Reasons for Wanting Bigger Breasts
The first breast enlargement in medical history took place over 100 years ago. The reasons for wanting bigger breasts vary but the main reasons a woman wants breast enlargement are that
- She feels her breasts are too small
- She has unequal breasts
- She wants to regain the size and shape of her breasts after pregnancy/breastfeeding or experiencing significant weight loss.
Improvement in body image usually leads to enhanced self esteem and personal confidence.
Always remember that if you decide to have breast augmentation please make sure you are doing it for yourself and not for others.
Breast Implants (Prostheses)
Many types of breast implants are commercially available. It is important to emphasise the fact that silicone implants are safe! In fact, there is no scientific evidence so far to suggest that silicone causes breast cancer or joint disorders. The shape of the implant can be spherical or anatomical (natural shape or tear-drop shape). This is an example of an anatomically profiled silicone implant:
|Silicone||Saline filled||Oil filled|
shell filled with salt water (saline)
shell filled with soya oil
Good texture and does not interfere with mammogram
Safety concerns have led to suspension of use
Women are advised to have such implants removed and replaced with another type
Furthermore, silicone implants can be smooth or roughened (textured). Smooth implants are less likely to cause rippling (wavy feeling of breast) than textured implants but are more likely to cause scarring and hardening around the implant (this is called capsule formation).
Women considering breast augmentation should be made aware of the fact that the quality (and therefore the cost ) of silicone implants varies according to the manufacturer. The author prefers the use of anatomically shaped textured cohesive gel silicone implants (manufactured by Mentor) . In selected cases round implants are preferred depending upon the patient’s characteristics and wishes.
How is it performed?
There are 4 ways of making the surgical incision (cut):
- Inframammary incision: the cut is made at the lower border (fold) of the breast. This short scar heals well and fades away over time.
- Periareolar incision: the cut is made at the border of the darker skin surrounding the nipple.

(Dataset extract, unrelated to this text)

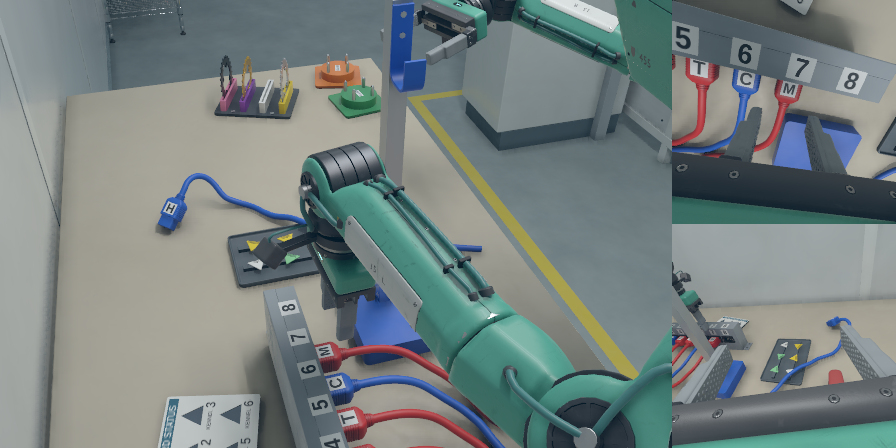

- Axillary incision: the cut is made in the armpit.
- Umbilical incision: the cut is made around the belly-button and the implant is inserted with the aid of a long tube (endoscope)

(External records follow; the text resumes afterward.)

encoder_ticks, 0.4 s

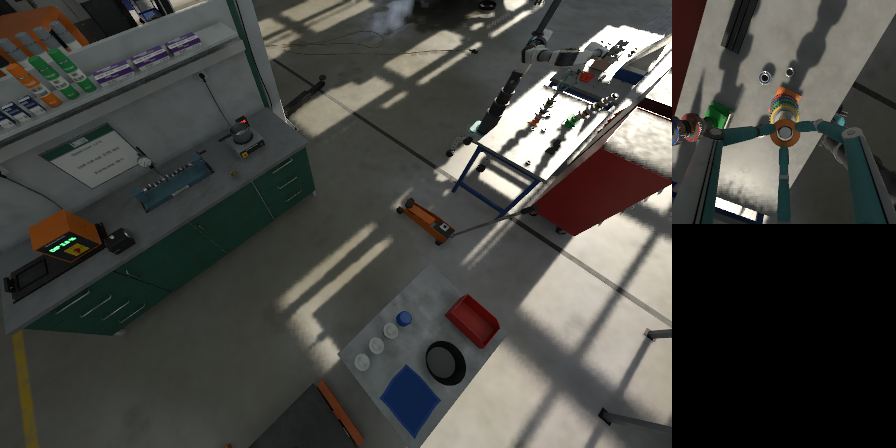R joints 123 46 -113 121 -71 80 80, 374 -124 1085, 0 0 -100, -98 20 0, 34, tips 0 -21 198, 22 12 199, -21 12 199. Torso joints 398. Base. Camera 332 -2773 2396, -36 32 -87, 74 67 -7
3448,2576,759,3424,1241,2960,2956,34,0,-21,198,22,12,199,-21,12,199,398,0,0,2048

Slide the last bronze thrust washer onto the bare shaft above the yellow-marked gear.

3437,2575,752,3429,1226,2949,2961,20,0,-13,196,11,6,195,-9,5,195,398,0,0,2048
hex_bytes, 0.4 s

The implant can be placed under the muscle on the chest wall (subpectoral) or directly under the breast itself (submammary). The author prefers the former method in very slim women in order to reduce the incidence of the implant palpability (the ability to feel the implant) . The submammary (behind the breast) approach causes less pain and leads to faster recovery after surgery. Furthermore it is associated with a more natural and superior cosmetic outcome than the submuscular approach. Therefore this represents the preferred method in most cases.
Breast implants do not seem to compromise breast feeding or breast cancer screening. Leakage from silicone implants may cause a lump in the breast or in the armpit (swollen gland)

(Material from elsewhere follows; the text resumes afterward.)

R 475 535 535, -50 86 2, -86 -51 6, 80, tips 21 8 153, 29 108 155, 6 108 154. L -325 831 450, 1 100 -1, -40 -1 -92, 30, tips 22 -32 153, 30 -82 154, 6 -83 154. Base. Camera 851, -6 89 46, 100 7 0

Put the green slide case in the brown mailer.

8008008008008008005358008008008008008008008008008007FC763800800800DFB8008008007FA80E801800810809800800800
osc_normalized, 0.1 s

Problems with Augmentation
Wound infection develops around the implant in 2% of cases causing pain, discharge, redness and/or fever. Antibiotics are initially used to deal with this complication. If this fails, the implant will require removal and replacement. The surgeon may decide to allow the infection to resolve before inserting a new implant.
I routinely prescribe prophylactic antibiotics to reduce the risk of this complication.
This refers to a blood collection (haematoma) around the implant. The risk of this complication can be minimised by a careful control of bleeding points during surgery and the use of drains (thin tubes) to drain the blood immediately after the operation. Women are also advised to avoid using Aspirin-like drugs the week before the operation. Haematoma may require surgical evacuation.
In the long-term, most breast implants are associated with the formation of a tough layer of tissue around them, called a capsule. In severe cases the capsule becomes very hard, causing discomfort and distortion of the breast. It can be dealt with surgically. Smooth-surfaced implants are more likely to develop this complication than textured (rough-surfaced) implants. The chance of this complication occurring with modern implants is only approximately 5%, which is a very small risk.
Reduced breast sensations
This occurs in approximately 15% of women having breast enlargement.
Silicone leak may cause a breast lump or a lump in the armpit (swollen lymph gland). The diagnosis can be made by an ultrasound scan, however MRI scanning is the most accurate test. When leak occurs, it is advisable to replace the implant. However this is not a medical emergency!
The procedure itself takes between 1 to 2 hours. The stitches are dissolvable, and the wound is covered with a water-proof dressing. The patient feels tired and sore for a few days after surgery but should be up and around in 24 hours. The discomfort can be controlled by simple oral pain killers. Patients are usually given a surgical bra which should be worn for approximately one week after surgery. Then they are advised to use a sport bra for further 3 weeks. The swelling in the breasts may take two to three months to go completely.
Women who have breast augmentation can breastfeed and can have mammograms after surgery. The procedure costs £ 4000-5000 (this includes the use of the most expensive implants).